Durante el año que estuvo ausente, las cartas de Daniel llegaban desde los sitios más inesperados. A veces eran juguetonas, escritas con prisa. A veces demoradas y tristes. El humor de Emilia cambiaba con ellas, subía y bajaba por las cuestas de la rebelión antigobiernista en que se había metido Daniel, al no encontrar en Madero al gobernante justiciero que esperaban.

Daniel había vuelto a Morelos y al sur de Puebla, había sido nombrado correo y contacto entre los campesinos del sur y los rebeldes antimaderistas en el norte, había viajado, escrito proclamas, ayudado en la redacción de planes, y pasado más hambres que nunca. Durante un tiempo los rebeldes en el norte hicieron temblar al país, tomaron Chihuahua y parte de Sonora, antes que el gobierno pudiera darse bien cuenta de lo que pasaba. Daniel los había acompañado como periodista escribiendo notas para un periódico en Chicago y otro en Texas. Los acompañó también cuando empezaron a perder frente a una milicia fuerte, que reorganizó un general heredado del porfiriato al que Madero hizo responsable de la campaña contra el norte. Se llamaba Victoriano Huerta. Daniel no hizo sino trabajos de intelectual y abogado hasta que los rebeldes tuvieron que enfrentarse al nuevo ejército en Rellano. Ese día hasta los niños dispararon contra los federales. Después, todo fue ir perdiendo y escapando hasta que no hubo otro remedio que buscar refugio en Texas.
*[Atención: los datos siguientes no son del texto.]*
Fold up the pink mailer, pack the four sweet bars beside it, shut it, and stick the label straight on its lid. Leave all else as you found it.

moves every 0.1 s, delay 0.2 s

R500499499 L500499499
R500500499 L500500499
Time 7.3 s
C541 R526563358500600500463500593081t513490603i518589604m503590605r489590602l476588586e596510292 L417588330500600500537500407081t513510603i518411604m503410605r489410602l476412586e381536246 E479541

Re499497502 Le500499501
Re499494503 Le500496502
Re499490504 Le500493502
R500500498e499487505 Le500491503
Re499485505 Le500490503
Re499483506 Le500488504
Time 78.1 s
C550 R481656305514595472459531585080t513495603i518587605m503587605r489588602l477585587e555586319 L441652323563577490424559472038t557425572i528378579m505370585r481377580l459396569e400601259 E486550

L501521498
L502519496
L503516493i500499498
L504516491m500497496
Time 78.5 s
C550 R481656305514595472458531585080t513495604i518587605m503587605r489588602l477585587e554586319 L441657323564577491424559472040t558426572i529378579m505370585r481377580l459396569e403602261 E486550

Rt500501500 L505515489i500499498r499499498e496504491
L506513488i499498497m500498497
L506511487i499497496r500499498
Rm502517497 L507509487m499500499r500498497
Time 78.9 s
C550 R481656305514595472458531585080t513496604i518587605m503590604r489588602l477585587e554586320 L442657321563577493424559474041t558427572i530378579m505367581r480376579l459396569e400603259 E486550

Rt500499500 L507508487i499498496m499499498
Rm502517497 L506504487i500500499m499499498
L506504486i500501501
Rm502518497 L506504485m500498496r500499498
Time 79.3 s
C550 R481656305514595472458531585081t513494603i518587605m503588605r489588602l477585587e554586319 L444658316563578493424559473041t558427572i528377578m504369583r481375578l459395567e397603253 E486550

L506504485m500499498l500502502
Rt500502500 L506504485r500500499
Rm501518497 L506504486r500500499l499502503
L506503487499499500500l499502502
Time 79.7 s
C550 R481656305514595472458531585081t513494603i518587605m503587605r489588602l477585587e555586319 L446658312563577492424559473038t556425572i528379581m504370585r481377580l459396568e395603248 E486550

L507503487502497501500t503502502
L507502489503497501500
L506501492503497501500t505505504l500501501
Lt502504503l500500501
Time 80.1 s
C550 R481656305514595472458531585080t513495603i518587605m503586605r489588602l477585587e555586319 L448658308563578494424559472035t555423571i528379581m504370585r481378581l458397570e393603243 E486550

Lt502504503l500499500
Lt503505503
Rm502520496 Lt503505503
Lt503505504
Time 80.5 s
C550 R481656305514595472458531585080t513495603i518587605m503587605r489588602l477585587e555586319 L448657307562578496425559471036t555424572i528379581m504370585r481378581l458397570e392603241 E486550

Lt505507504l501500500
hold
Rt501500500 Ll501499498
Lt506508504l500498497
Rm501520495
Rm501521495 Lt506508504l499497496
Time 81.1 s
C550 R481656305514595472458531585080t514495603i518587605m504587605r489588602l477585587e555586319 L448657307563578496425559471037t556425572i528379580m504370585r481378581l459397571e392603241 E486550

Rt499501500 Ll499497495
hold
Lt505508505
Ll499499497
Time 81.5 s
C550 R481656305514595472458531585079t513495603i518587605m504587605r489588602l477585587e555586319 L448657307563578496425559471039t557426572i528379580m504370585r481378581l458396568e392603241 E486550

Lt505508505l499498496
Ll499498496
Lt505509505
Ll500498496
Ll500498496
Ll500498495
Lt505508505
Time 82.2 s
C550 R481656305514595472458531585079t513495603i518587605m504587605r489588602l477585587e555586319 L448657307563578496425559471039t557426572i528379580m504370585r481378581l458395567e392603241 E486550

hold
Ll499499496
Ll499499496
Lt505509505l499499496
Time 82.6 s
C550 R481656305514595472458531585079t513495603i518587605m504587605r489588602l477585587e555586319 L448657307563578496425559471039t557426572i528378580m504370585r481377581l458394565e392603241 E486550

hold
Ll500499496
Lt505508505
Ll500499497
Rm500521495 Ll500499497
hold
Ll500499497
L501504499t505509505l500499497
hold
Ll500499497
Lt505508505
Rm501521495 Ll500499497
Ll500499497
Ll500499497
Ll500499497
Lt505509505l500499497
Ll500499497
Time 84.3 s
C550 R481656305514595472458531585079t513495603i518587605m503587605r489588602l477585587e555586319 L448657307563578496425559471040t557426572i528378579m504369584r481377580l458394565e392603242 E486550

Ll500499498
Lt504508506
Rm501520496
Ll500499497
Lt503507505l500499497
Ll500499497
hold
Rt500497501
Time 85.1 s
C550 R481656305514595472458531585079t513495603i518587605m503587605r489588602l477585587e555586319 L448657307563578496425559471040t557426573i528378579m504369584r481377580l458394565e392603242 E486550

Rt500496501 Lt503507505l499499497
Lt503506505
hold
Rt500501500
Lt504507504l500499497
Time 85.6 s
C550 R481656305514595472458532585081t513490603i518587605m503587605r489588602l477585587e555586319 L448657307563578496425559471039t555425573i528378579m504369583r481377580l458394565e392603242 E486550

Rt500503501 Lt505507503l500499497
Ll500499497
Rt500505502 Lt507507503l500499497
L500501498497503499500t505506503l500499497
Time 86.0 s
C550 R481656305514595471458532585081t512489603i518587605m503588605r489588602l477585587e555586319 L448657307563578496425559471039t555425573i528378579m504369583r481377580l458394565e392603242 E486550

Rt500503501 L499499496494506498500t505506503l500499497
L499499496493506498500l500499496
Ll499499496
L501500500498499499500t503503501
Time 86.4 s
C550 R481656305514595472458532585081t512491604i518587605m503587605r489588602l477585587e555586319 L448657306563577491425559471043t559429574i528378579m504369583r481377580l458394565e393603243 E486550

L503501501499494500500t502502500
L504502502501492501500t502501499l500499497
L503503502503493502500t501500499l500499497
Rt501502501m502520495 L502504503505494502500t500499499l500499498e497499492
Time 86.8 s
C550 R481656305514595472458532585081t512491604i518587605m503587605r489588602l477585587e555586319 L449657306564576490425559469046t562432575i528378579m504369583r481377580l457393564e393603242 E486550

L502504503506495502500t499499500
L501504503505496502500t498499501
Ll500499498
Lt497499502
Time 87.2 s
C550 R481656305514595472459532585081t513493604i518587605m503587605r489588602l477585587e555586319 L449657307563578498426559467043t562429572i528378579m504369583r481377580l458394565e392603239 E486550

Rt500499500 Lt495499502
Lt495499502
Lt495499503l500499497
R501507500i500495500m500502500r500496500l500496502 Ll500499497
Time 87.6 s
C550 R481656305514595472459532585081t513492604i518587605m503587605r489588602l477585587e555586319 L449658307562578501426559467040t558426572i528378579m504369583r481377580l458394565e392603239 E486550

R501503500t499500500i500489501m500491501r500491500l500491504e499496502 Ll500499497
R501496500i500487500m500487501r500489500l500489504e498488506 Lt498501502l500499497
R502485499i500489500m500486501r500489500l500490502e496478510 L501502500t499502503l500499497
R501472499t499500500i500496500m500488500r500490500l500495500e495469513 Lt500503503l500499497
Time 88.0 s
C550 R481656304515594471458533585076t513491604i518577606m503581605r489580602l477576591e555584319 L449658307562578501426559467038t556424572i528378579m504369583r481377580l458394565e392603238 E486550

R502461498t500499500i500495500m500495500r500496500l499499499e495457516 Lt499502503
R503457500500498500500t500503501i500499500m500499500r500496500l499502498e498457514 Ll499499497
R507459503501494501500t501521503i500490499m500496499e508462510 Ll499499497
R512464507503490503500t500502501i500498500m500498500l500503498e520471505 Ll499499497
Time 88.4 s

Cuando le abrió la puerta de su casa en la ciudad de San Antonio, el doctor Cuenca, erguido y altanero como en sus mejores días, pero casi ciego y con tantos males como pueden caber en un corazón exhausto, no podía creer que todos sus esfuerzos educativos hubieran terminado por conducir a su hijo a la condición de ruina en que llegaba.

– ¿De cuál equívoco sales? -le preguntó.

Un náufrago hubiera tenido mejor aspecto que el costal de huesos en que lo habían convertido las desventuras. Daniel apestaba a una mezcla de pólvora con infierno, tenía costras en la cara, la camisa herida en el hombro derecho, el pantalón inmenso con una pierna agujereada, los zapatos con las suelas desprendidas y un aire de pena en el gesto con que intentaba sonreír.

Después de comer y bañarse, durmió tres noches con sus días. Despertó un martes como a las seis de la tarde y encontró sobre él la mirada vigilante del doctor Cuenca. Conservaba en sus rasgos de anciano la concordia que rigió siempre su vida. Daniel se frotó los ojos con las manos como si necesitara aprisionar bajo ellos una imagen de armonía indiscutible.

– Lástima que no salí a ti -le dijo.

La siguiente semana hablaron de sol a sol, comieron en desorden y a deshoras, durmieron ratos largos en horarios inusitados y llegaron a un acuerdo: Daniel había estado perdiendo sus fuerzas y su valor en el intento por mermar el poder de un hombre que no lo tenía, había luchado junto a sus enemigos más débiles, contra los que guerreaban en su nombre, pero contra su nombre se irían más temprano de lo creíble. Entonces, la libertad de prensa, parlamento y palabrerío que nadie había valorado en esos años, volvería a enterrarse bajo los cadáveres de hombres inocentes. Los demás, los que nada tenían que perder, se matarían entre sí tras causas y nombres inevitables e imposibles, y la revolución correría por el país sin tregua ni destino, hasta quién sabía cuándo.